Cena de The Last Days of American Crimes (Reprodução / Netflix)
Cena de The Last Days of American Crimes (Reprodução / Netflix)

Na sexta feira (5), chegou ao catálogo da Netflix filme The Last Days of American Crimes, longa metragem dirigido por Olivier Megaton e que á baseado em um graphic novel homônima lançada em 2009 que foi escrita por Rick Remender e tem desenhos de Greg Tocchini. O filme é estralado por Édgar Ramírez, Anna Brewster, Michael Pitt, Sharlto Copley, Patrick Bergin, Sean Cameron Michael  e Mohammad Tiregar. De acordo com a sinopse, a história se passa no futuro, onde o governo dos EUA planeja transmitir um sinal para impossibilitar o terrorismo e outras práticas ilegais.

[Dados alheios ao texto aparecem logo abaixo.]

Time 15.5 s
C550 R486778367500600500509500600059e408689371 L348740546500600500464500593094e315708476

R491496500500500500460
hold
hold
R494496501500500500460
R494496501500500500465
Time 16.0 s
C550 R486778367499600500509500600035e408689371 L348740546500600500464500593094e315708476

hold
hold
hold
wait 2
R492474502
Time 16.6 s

Contudo, o que chamou a atenção da produção foram as avaliações que recebeu no Rotten Tomatoes. The Last Days of American Crimes conseguiu 0% na avaliação geral dos críticos, que também não pouparam palavras para descrever o quão ruim é o filme. Por parte do público geral, o longa metragem conseguiu 27% na avaliação. No IMDb, alcançou a nota 3,6 / 10.

Leia abaixo o que a crítica falou sobre o filme da Netflix:

“Não se preocupe com história, personagens ou palavras, mas adora violência? Mesmo assim você ficará desapontado” – Johnny Oleksinski, New York Post.

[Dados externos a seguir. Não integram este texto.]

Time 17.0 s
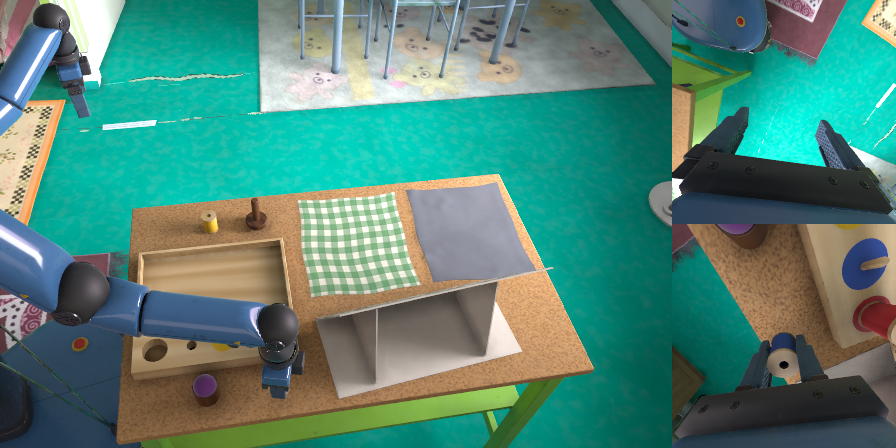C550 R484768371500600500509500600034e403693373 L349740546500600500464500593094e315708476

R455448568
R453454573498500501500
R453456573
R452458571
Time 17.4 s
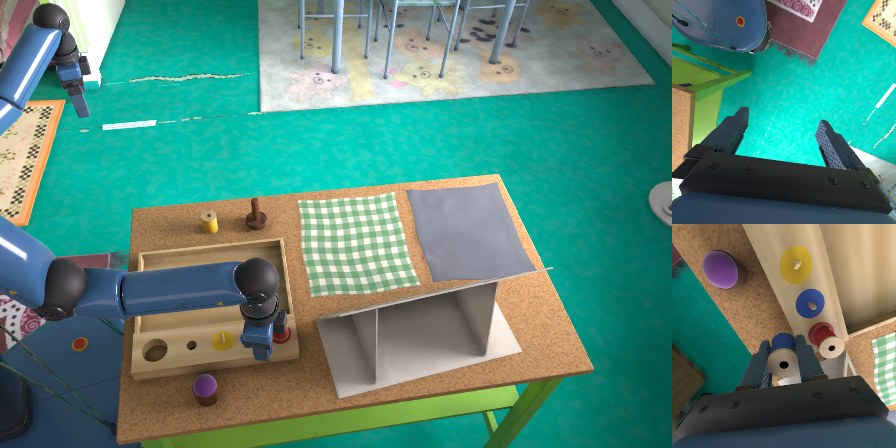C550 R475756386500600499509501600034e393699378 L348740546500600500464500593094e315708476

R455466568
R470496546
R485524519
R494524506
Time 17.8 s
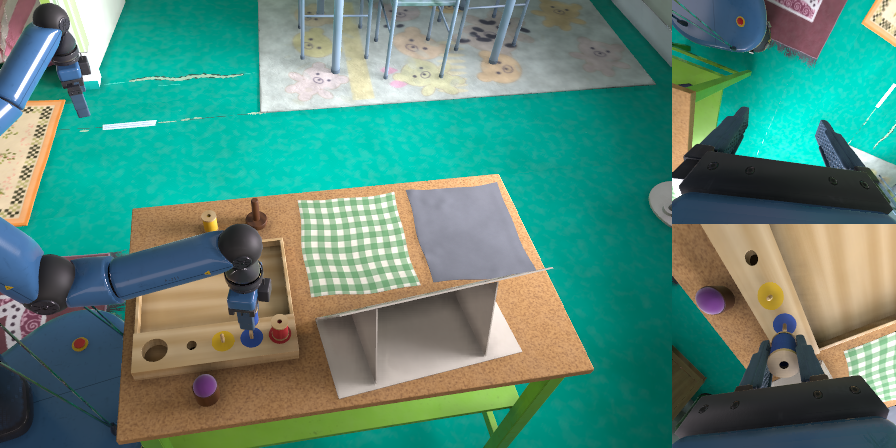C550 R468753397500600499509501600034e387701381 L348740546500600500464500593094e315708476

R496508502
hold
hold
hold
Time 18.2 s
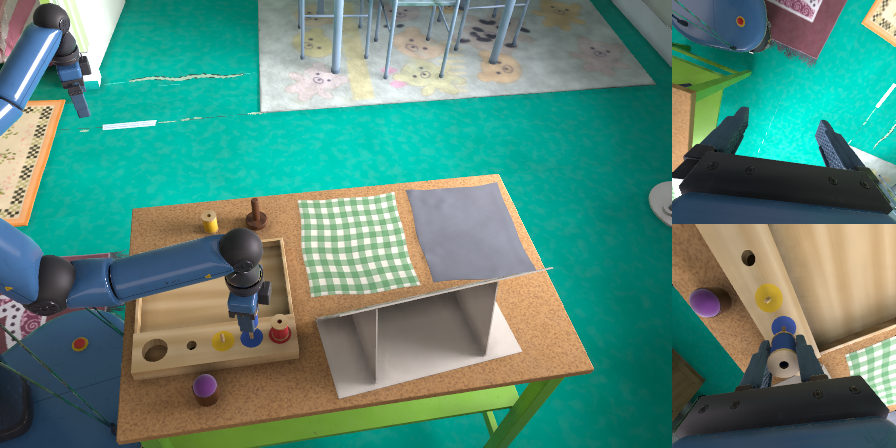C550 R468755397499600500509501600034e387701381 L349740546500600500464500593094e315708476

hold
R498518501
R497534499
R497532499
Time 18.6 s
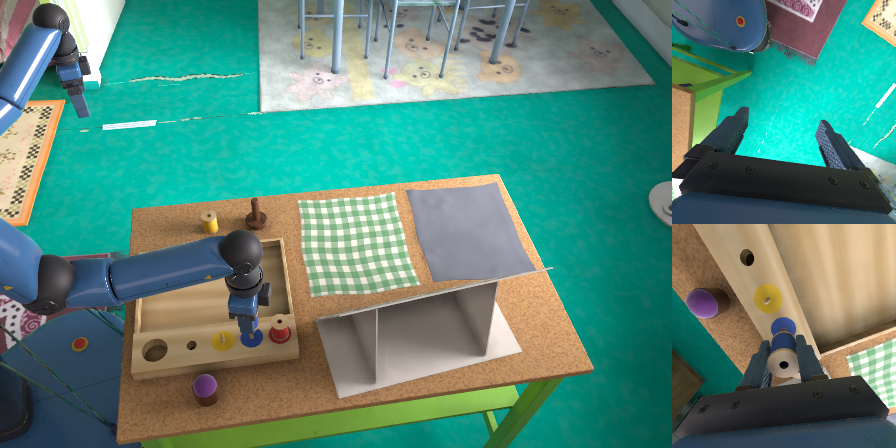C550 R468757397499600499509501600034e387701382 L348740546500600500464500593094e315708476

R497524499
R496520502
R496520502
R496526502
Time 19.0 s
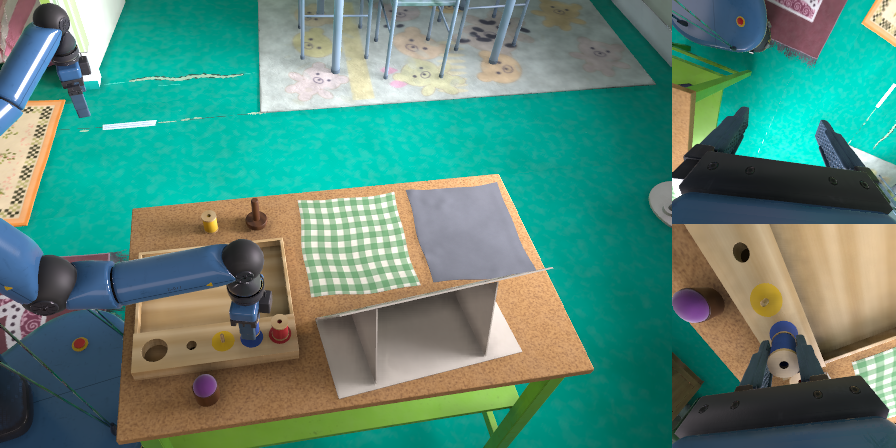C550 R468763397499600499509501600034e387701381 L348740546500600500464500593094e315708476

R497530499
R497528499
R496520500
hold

“A confusão ideológica dos cineastas parece tão cinicamente oportunista quanto qualquer dos personagens reais” – Jesse Hassenger, AV Club.

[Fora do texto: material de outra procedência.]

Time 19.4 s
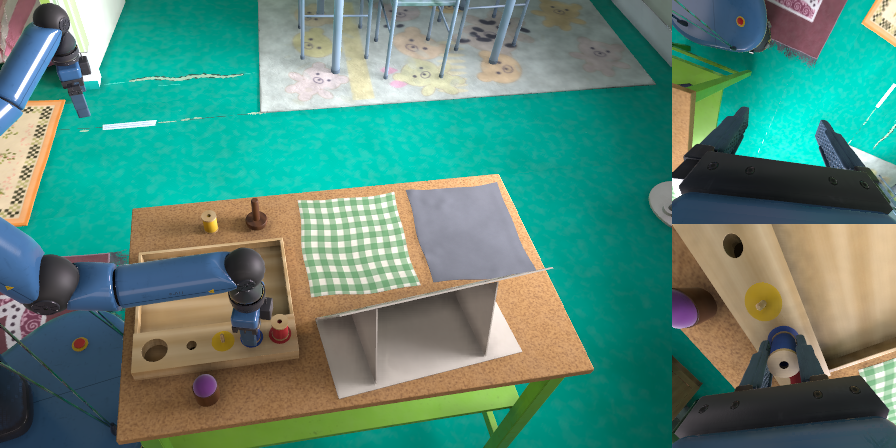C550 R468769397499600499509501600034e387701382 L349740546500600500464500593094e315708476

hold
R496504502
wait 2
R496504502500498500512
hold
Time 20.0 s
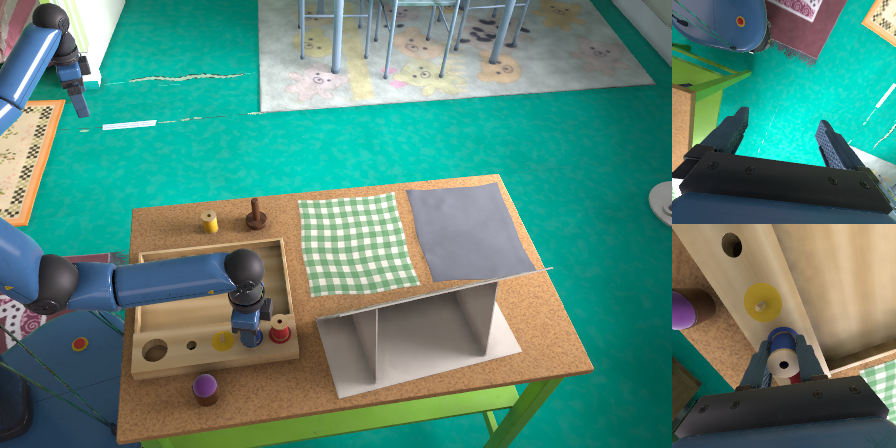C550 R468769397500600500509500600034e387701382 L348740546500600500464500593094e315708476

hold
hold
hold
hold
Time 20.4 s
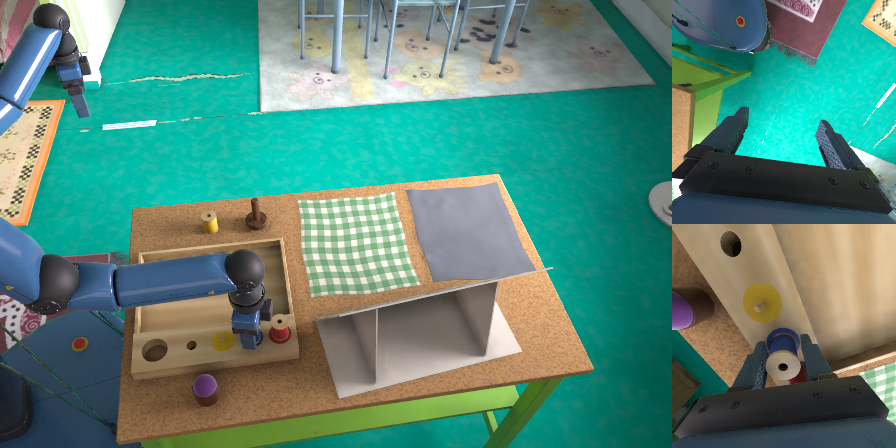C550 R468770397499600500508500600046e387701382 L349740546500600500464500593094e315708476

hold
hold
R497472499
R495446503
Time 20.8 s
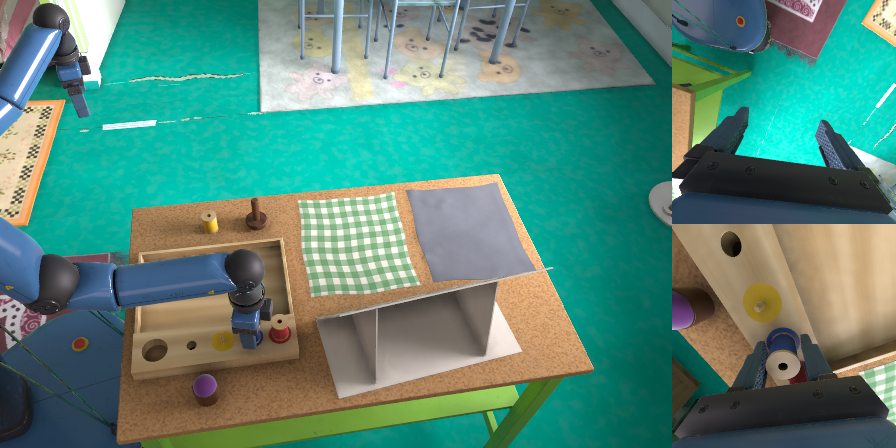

“Uma morte cerebral que se arrasta para a frente como a casca zumbificada do filme que quer ser: ‘The Last Days of American Crimes’ é uma marcha mortal de clichês que não oferece nada para olhar e menos ainda para considerar” – David Ehrlich, indieWire.

“Apenas uma confusão de idéias e tiques estilísticos acumulados em filmes melhores como Upgrade, Minority Report, Resident Evil, The Purge e Suicide Squad (bem, talvez isso seja exagero)” – James Croot, Stuff.co.nz.

“Se você continuar assistindo Os Últimos Dias do Crime Americano, é porque … você não tem nada muito melhor para fazer” – Pablo O. Scholz, Clarín.

“Um thriller distópico distraidamente chato, com personagens monótonos (e / ou estranhos) e uma premissa desperdiçada” – Matt Fowler, IGN Movies.